Basically, I was being lazy. However, after Flowing Data posted the R code to plot great arcs, I no longer had an excuse not to use great arcs. This is a situation in which calling R will save me time: I want to compute arcs of great circles, I don't know of a comparable function already written in SAS, and I'll rarely use this functionality in the future. So, I wrote a short SAS/IML program that calls an R function to compute the arcs.
Read on if you want to learn about how to call R from SAS. If you just want to see the final result, here is it (click to enlarge):
How to Call R from a SAS/IML Program
To call R, install R 2.11 or earlier^{1} on the same computer that runs SAS and install the R package that contains the function you want. The function that I want to call is the gcIntermediate function in the geosphere package, so I installed the package as described on the Flowing Data blog.
In general, a SAS/IML program that calls R contains four steps:
- Transfer data from a SAS data set or a SAS/IML matrix into a similar data structure in R.
- Call R by using the SUBMIT statement with the R option.
- Transfer results from R into a SAS data set or a SAS/IML matrix.
- Use the results in SAS.
I'll discuss each step in turn.
Step 1: Transfer Data from SAS to R
For ease of presentation, assume that there is a data set called DeltaFlights that contains airline routes for Delta airlines. (The general case of multiple airlines is handled similarly.) The data contains the following variables:
- Origin_Long and Origin_Lat contain the longitude and latitude of the origin airport.
- Dest_Long and Dest_Lat contain the longitude and latitude of the destination airport.
I can use the ExportDataSetToR subroutine to create an R data frame from a SAS data set, or I can use the ExportMatrixToR subroutine to transfer data from a SAS/IML matrix into an R matrix.

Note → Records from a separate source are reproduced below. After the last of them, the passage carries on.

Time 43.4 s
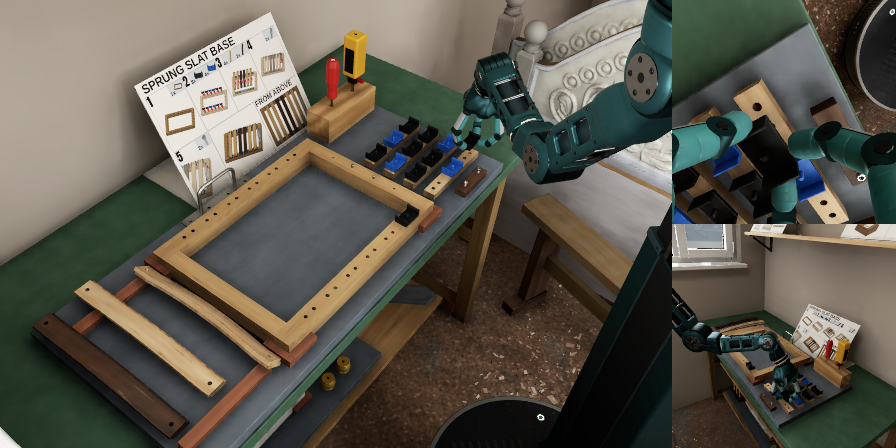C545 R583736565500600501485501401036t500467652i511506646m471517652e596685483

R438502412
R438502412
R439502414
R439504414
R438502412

Because I like to work in the SAS/IML environment, I'll choose the second option. The following statements read the data into SAS/IML vectors or matrices:
/** requires SAS/IML 9.22 or SAS/IML Studio 3.2 **/ libname MyLib "C:Users...MyData"; proc iml; use MyLib.DeltaFlights; /** 376 routes **/ read all var {origin_long origin_lat} into mOrig; read all var {dest_long dest_lat} into mDest; close MyLib.DeltaFlights; |
The matrices mOrig and mDest contain 376 rows and two columns. The following statements transfer data from the two matrices into R matrices of the same dimensions:
/** copy SAS/IML matrices to R **/ run ExportMatrixToR(mOrig, "orig"); run ExportMatrixToR(mDest, "dest"); |
The result is two R matrices named orig and dest. Each row of orig and each row of dest contains the longitude and latitude of an airport. (The statements also start R if it is not already running.)

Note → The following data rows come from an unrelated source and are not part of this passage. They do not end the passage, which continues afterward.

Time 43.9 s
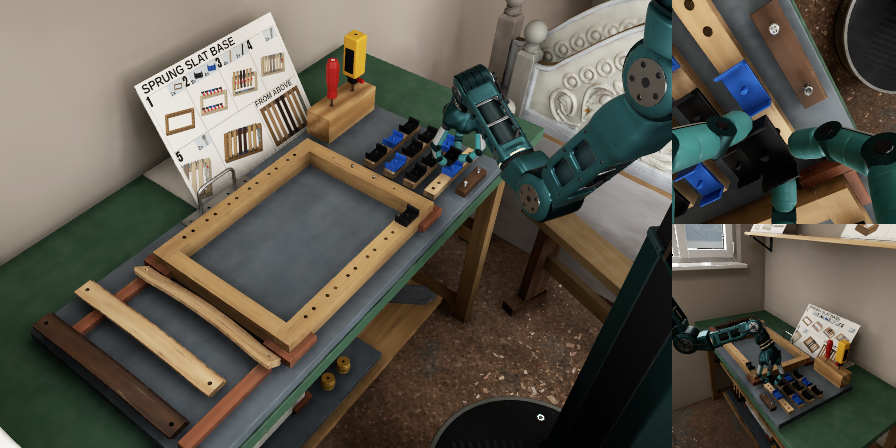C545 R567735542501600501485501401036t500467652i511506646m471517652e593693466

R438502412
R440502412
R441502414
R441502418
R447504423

Step 2: Call R to Generate the Great Arcs
The call to R is straightforward:
/** get points on great arc between airports **/ submit / R; library(geosphere) dist <- gcIntermediate(orig, dest) endsubmit; |
The resulting R object, named dist, is a list of 376 matrices. Each matrix has 50 rows and two columns. The ith matrix represents the longitude and latitude of 50 points along a great arc that connects the ith row of orig and the ith row of dest.
Step 3: Transfer the Results
You can use the ImportMatrixFromR subroutine to copy the data from dist into a SAS/IML matrix named distance:
/** get arcs back from R **/ run ImportMatrixFromR(distance, "dist"); |
The distance matrix has 50 rows and 2 x 376 columns. The first two columns correspond to dist[[1]], the next two to dist[[2]], and so forth.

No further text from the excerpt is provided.